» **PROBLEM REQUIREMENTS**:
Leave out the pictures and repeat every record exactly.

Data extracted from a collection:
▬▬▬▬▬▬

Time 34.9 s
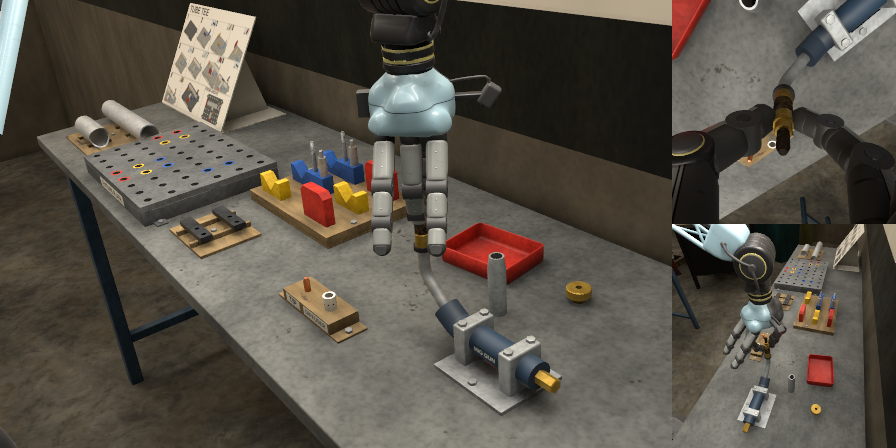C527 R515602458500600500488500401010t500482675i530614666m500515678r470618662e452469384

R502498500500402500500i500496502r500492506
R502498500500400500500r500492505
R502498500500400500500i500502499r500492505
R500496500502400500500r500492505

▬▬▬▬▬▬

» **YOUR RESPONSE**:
Time 34.9 s
C527 R515602458500600500488500401010t500482675i530614666m500515678r470618662e452469384

R502498500500402500500i500496502r500492506
R502498500500400500500r500492505
R502498500500400500500i500502499r500492505
R500496500502400500500r500492505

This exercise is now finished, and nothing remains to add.